Once diagnosed, it is time to work out a plan of action to get you back to 100%. There are many avenues you can go down for your rehab, some of which include: physiotherapy and chiropractic treatment, acupuncture, anti-inflammatory injections, corrective exercise and even surgery (in rarer cases and as a last resort once other methods have been utilised).

However, an often overlooked and super effective form of back pain rehab is swimming. Unlike other forms of rehab exercise, it is the only one that allows you to workout ‘weightless’, with the added benefit of hydrostatic pressure assisting increased blood flow to the muscles.

The Physical Health Benefits of Swimming

Swimming is one of the best exercises to perform for someone with back pain as it provides a non-weight baring environment. It takes away the gravitational force on your spine, allowing you to be weight less for the duration of time you are in the water. This provides the perfect opportunity to train your back muscles with zero pain and minimal risk of further injury.

Swimming is also a perfect low impact aerobic workout that allows you to work on your cardiovascular health, when other exercises such as running, rowing and even cycling are impossible without pain. As with all exercise, is it important that you remember to warm up and cool down, especially if you have an existing injury! Jumping straight into an intense swimming session without warming up first is likely to put you at risk of further injury.

3 Tips and Tricks when Swimming with Back Pain

1) Pull Drill: This drill involves the elimination of any leg movement, focusing only on arm movements to move through the water. This will take pressure off your back and allow you to stretch your back muscles.

2) Keep a Neutral Spine: The type of stroke and movement you can perform in the pool comes down to the underlying cause of your back pain. For example, performing the butterfly stroke forces you to arch your spine which puts pressure on the joints of the spine, leading to worse pain. On the other hand, hyperextension of the spine can put the muscles and ligaments of the back in a compromised position, increasing the chance of re-injury.
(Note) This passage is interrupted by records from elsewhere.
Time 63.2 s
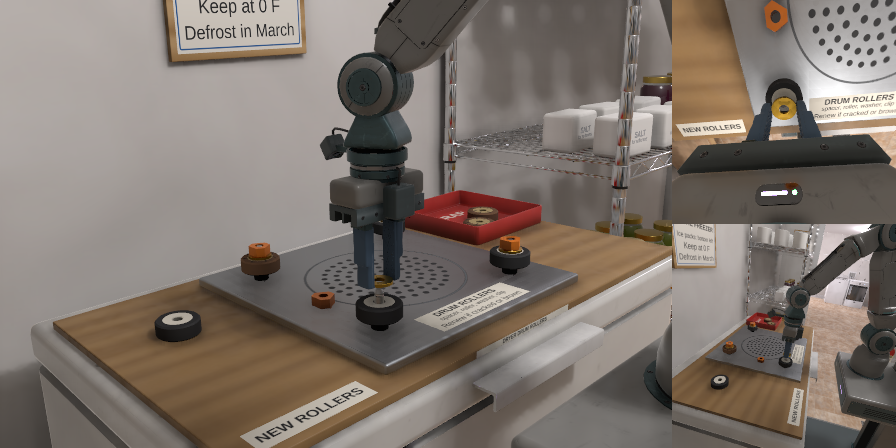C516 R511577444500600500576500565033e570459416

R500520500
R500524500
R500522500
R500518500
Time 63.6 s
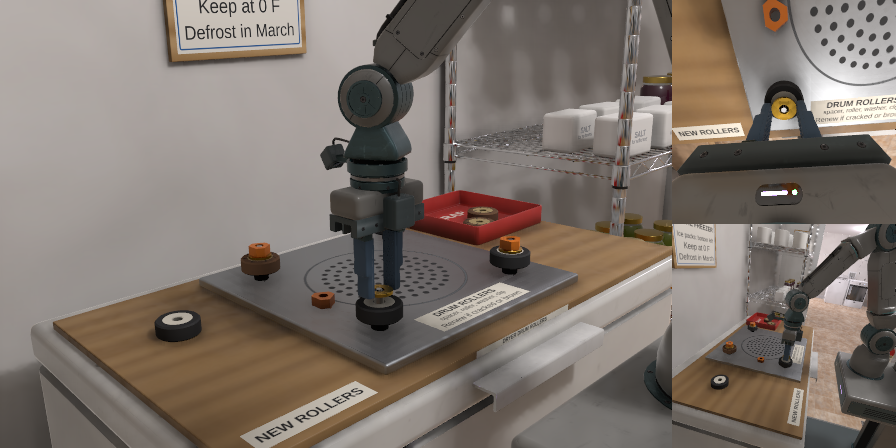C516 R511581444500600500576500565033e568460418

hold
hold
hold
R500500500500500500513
3) Water Aerobics: Maybe your injury is too severe to perform any sort of horizontal swimming motion, not to worry! Water aerobics, such as walking / jogging in the water allows you condition your core and back muscles without compromising positioning and is the perfect way to build up to the full strokes.

The Mental Benefits of Swimming

Chronic back pain is not only physically exhausting but mentally as well. Unlike pain in other areas of the body, pain in the back is very hard to avoid during day to day life. When even sitting, or lying still doesn’t relieve the pain, it can become very draining and have a negative effect on moral.
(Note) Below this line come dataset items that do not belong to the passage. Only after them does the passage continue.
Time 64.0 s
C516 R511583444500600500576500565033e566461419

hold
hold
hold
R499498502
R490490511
Swimming provides a welcome mental break, allowing you to take your mind of the pain for a short while. This is beneficial for your mental health and how you tackle your rehab going forward.

How to get Started at Bringing Swimming into your Life

So now we have established swimming to be of great mental and physical benefit to those with chronic back pain, how do you get started? Fortunately, pools are common place in almost every town and city, there is no excuse! But how do you find the motivation to take that first step?

1) Make it a social occasion: Going to the pool on your own may seem like a daunting experience, especially if you haven’t swum in a while. Find a group session at the local pool and go for it. Having people to work out with increases the chance you make it a lifestyle habit.

2) Swim first thing in the morning: Going to the pool in the morning is a sure-fire way to set up a happy and healthy day. You get to enjoy an empty pool and reap the physical and mental benefits of swimming.​​​​​​​
Living with back pain can be an extremely physically and mentally draining experience, with seemingly no end in sight. However, don’t give up hope. Swimming may just provide that spark of hope and mental relief you need. Finding a friend or group class is the ideal kick start into the world of swimming to build your confidence and enjoyment.

But you don’t have to take our word for it. Get out there and try it for yourself and enjoy the benefits swimming has to offer your back pain.